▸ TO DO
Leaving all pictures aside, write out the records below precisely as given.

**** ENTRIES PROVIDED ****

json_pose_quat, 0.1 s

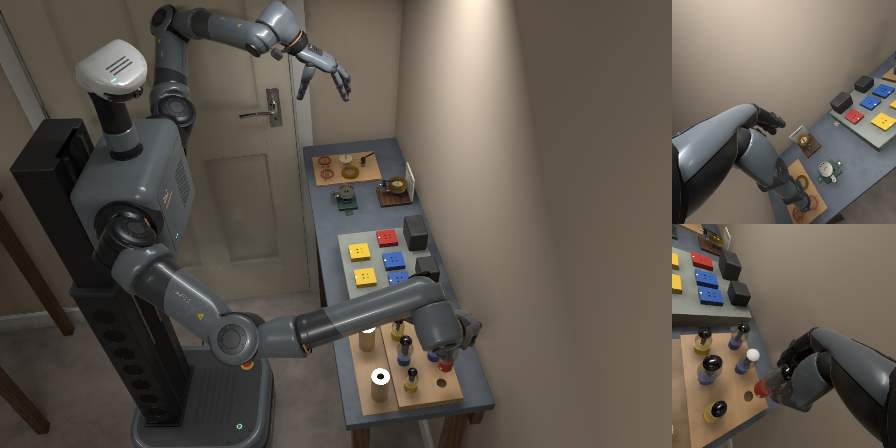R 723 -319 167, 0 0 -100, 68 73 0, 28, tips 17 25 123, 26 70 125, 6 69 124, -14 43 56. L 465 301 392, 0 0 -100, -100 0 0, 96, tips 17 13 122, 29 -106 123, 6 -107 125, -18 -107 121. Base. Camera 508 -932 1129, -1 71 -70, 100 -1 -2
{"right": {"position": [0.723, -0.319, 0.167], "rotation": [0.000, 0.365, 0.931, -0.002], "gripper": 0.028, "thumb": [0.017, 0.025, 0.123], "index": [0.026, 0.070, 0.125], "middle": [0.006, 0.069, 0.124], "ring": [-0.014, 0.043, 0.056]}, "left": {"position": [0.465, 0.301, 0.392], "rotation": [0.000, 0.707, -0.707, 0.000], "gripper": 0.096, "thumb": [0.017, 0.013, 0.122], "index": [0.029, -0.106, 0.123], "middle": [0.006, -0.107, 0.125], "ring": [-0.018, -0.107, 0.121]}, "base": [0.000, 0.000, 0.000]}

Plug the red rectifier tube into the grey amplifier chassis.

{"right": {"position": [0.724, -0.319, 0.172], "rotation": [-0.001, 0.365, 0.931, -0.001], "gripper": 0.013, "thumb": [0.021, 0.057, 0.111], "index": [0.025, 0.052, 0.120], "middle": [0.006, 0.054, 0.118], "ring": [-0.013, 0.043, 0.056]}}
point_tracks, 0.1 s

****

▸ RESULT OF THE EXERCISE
json_pose_quat, 0.1 s

R 723 -319 167, 0 0 -100, 68 73 0, 28, tips 17 25 123, 26 70 125, 6 69 124, -14 43 56. L 465 301 392, 0 0 -100, -100 0 0, 96, tips 17 13 122, 29 -106 123, 6 -107 125, -18 -107 121. Base. Camera 508 -932 1129, -1 71 -70, 100 -1 -2
{"right": {"position": [0.723, -0.319, 0.167], "rotation": [0.000, 0.365, 0.931, -0.002], "gripper": 0.028, "thumb": [0.017, 0.025, 0.123], "index": [0.026, 0.070, 0.125], "middle": [0.006, 0.069, 0.124], "ring": [-0.014, 0.043, 0.056]}, "left": {"position": [0.465, 0.301, 0.392], "rotation": [0.000, 0.707, -0.707, 0.000], "gripper": 0.096, "thumb": [0.017, 0.013, 0.122], "index": [0.029, -0.106, 0.123], "middle": [0.006, -0.107, 0.125], "ring": [-0.018, -0.107, 0.121]}, "base": [0.000, 0.000, 0.000]}

Plug the red rectifier tube into the grey amplifier chassis.

{"right": {"position": [0.724, -0.319, 0.172], "rotation": [-0.001, 0.365, 0.931, -0.001], "gripper": 0.013, "thumb": [0.021, 0.057, 0.111], "index": [0.025, 0.052, 0.120], "middle": [0.006, 0.054, 0.118], "ring": [-0.013, 0.043, 0.056]}}
point_tracks, 0.1 s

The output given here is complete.